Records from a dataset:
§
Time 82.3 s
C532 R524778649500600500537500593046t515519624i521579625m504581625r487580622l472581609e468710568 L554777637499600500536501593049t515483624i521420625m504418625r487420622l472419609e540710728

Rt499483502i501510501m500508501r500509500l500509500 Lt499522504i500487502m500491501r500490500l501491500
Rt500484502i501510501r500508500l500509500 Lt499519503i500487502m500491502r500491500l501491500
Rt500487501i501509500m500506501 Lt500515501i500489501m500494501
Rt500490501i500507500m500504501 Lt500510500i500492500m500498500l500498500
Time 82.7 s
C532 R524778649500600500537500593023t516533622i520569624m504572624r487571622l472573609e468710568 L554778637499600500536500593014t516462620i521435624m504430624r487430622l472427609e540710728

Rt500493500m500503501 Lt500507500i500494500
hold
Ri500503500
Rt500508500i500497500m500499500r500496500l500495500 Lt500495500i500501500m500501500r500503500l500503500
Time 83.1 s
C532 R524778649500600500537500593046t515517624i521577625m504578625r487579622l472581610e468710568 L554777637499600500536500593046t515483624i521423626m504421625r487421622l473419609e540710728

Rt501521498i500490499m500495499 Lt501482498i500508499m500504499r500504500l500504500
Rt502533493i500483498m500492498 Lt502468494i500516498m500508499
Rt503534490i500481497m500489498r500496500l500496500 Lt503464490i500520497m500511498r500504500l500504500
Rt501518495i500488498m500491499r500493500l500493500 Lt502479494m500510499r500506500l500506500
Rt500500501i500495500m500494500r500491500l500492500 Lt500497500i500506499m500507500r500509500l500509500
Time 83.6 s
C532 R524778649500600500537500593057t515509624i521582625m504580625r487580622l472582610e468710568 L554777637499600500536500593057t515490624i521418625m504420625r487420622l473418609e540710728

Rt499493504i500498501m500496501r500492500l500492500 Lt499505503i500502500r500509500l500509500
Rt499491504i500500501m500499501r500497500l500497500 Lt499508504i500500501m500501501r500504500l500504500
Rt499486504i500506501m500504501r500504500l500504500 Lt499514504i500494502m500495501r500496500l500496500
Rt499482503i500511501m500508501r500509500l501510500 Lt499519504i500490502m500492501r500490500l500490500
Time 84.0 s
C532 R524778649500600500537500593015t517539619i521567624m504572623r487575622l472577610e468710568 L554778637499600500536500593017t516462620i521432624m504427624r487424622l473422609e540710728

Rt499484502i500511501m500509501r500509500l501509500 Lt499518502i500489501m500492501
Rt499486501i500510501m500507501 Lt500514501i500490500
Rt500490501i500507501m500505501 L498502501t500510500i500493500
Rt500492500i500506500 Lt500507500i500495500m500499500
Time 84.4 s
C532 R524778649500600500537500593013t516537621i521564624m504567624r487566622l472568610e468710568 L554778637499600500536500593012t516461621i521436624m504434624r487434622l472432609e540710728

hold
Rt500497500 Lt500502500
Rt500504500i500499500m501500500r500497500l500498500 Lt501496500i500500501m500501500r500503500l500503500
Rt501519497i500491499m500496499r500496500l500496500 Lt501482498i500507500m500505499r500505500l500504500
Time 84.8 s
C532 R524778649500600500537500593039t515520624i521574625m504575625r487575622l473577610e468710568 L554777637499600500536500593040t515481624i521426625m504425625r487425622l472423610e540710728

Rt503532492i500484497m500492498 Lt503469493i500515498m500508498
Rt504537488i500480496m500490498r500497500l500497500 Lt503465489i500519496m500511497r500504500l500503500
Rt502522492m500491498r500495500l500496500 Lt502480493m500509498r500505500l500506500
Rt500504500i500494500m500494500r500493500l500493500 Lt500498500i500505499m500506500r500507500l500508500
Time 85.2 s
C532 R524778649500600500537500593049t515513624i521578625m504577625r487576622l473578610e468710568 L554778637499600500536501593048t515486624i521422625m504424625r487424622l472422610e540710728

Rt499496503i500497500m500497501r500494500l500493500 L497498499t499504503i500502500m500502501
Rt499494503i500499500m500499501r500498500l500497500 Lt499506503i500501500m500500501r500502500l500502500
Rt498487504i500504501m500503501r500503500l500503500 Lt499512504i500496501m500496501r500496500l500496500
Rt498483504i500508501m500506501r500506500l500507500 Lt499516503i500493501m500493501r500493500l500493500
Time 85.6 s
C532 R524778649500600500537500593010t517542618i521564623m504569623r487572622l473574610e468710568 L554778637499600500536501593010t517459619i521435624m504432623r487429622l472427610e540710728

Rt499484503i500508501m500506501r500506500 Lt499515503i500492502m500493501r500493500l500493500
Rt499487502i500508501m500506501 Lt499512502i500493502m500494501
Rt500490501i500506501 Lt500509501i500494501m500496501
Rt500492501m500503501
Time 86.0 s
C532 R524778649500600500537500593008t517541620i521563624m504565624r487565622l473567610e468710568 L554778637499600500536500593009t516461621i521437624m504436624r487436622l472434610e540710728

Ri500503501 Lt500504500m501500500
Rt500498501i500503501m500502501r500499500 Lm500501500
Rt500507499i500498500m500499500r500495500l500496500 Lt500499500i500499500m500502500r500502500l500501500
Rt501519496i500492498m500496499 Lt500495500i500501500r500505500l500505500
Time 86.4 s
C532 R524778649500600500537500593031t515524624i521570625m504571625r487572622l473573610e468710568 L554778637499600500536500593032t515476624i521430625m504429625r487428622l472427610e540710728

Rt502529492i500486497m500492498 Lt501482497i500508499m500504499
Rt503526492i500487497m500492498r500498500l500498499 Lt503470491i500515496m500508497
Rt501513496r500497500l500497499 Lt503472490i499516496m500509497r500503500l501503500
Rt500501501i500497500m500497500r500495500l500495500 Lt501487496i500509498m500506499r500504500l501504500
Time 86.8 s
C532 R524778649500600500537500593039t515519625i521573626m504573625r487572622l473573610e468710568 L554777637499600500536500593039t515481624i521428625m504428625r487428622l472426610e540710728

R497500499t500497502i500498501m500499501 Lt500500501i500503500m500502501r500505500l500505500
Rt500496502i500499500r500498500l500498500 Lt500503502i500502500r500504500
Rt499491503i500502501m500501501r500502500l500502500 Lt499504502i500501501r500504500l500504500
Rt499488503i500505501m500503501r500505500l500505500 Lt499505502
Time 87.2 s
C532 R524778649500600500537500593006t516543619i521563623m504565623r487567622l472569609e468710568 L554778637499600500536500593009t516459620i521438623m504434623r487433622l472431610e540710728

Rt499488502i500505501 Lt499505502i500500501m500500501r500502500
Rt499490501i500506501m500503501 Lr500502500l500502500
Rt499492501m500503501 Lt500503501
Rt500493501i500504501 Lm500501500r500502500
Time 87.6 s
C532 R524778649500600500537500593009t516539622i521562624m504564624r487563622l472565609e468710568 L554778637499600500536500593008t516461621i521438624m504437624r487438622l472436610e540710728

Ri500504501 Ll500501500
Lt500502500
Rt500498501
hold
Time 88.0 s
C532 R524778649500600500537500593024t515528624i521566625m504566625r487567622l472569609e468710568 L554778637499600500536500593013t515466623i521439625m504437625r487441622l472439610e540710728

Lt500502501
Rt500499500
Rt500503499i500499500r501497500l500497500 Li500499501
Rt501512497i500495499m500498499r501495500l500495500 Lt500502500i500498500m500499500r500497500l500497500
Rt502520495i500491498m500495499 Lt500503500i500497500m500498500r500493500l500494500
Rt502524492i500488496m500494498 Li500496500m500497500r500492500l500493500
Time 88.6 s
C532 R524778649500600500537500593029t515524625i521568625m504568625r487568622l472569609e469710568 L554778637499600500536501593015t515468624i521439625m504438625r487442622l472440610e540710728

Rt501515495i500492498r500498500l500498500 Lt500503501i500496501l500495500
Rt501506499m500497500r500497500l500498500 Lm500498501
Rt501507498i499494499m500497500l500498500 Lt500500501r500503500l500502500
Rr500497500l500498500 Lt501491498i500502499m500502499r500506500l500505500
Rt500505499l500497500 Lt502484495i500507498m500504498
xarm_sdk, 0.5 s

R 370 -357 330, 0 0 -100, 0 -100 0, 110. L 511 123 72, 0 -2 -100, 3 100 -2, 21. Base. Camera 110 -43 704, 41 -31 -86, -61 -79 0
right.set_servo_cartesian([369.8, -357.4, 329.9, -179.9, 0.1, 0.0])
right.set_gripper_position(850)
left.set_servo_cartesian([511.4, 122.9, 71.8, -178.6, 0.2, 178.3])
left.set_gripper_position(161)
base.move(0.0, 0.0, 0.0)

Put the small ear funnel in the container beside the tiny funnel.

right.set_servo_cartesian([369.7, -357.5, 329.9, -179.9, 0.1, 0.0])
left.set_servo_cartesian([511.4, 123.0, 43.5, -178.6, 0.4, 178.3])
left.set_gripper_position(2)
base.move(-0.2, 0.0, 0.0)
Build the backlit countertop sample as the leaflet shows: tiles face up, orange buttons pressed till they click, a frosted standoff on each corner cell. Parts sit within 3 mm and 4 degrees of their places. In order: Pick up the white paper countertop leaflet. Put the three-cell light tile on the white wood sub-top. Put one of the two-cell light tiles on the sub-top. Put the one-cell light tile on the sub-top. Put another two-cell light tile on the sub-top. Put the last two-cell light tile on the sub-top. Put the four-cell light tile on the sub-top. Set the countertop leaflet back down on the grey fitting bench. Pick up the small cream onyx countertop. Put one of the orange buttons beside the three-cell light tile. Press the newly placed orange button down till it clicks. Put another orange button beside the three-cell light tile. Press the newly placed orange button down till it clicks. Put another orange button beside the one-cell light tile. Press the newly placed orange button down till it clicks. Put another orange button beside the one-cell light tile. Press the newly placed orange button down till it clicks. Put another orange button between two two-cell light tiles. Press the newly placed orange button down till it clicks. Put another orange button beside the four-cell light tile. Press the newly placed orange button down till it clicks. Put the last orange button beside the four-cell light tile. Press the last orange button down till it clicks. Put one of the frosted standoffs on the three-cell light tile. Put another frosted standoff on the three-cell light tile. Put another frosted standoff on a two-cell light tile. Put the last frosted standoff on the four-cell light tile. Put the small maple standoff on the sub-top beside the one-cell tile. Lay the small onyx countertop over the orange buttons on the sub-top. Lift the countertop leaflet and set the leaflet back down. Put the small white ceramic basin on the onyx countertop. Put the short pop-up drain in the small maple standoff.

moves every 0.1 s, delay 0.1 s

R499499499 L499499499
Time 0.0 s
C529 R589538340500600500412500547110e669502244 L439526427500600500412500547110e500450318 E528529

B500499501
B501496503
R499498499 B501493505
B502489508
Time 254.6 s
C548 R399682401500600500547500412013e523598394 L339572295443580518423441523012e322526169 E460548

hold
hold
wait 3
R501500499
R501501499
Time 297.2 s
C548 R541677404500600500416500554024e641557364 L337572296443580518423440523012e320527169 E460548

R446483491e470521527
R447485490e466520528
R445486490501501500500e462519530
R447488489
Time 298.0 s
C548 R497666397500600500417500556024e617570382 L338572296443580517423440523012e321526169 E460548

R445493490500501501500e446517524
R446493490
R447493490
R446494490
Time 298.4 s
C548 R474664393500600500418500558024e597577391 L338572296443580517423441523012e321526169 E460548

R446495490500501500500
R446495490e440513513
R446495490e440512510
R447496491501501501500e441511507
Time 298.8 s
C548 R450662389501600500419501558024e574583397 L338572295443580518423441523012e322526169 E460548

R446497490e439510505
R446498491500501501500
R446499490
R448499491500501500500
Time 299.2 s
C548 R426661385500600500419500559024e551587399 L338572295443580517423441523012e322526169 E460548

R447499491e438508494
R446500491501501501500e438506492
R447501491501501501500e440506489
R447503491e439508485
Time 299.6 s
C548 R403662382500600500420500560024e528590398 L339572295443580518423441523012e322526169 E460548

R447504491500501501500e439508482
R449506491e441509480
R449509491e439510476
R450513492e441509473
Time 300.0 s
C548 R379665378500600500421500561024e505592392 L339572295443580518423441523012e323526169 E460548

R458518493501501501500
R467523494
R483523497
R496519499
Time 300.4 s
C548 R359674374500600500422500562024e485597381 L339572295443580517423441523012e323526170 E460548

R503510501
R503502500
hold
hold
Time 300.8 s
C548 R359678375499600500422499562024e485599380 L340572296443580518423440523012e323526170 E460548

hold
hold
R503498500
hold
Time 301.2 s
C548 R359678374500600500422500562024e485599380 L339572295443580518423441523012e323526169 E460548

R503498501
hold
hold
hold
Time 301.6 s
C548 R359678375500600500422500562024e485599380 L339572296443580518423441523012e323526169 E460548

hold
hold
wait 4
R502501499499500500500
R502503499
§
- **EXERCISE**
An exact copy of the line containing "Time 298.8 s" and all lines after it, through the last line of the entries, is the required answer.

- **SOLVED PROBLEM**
Time 298.8 s
C548 R450662389501600500419501558024e574583397 L338572295443580518423441523012e322526169 E460548

R446497490e439510505
R446498491500501501500
R446499490
R448499491500501500500
Time 299.2 s
C548 R426661385500600500419500559024e551587399 L338572295443580517423441523012e322526169 E460548

R447499491e438508494
R446500491501501501500e438506492
R447501491501501501500e440506489
R447503491e439508485
Time 299.6 s
C548 R403662382500600500420500560024e528590398 L339572295443580518423441523012e322526169 E460548

R447504491500501501500e439508482
R449506491e441509480
R449509491e439510476
R450513492e441509473
Time 300.0 s
C548 R379665378500600500421500561024e505592392 L339572295443580518423441523012e323526169 E460548

R458518493501501501500
R467523494
R483523497
R496519499
Time 300.4 s
C548 R359674374500600500422500562024e485597381 L339572295443580517423441523012e323526170 E460548

R503510501
R503502500
hold
hold
Time 300.8 s
C548 R359678375499600500422499562024e485599380 L340572296443580518423440523012e323526170 E460548

hold
hold
R503498500
hold
Time 301.2 s
C548 R359678374500600500422500562024e485599380 L339572295443580518423441523012e323526169 E460548

R503498501
hold
hold
hold
Time 301.6 s
C548 R359678375500600500422500562024e485599380 L339572296443580518423441523012e323526169 E460548

hold
hold
wait 4
R502501499499500500500
R502503499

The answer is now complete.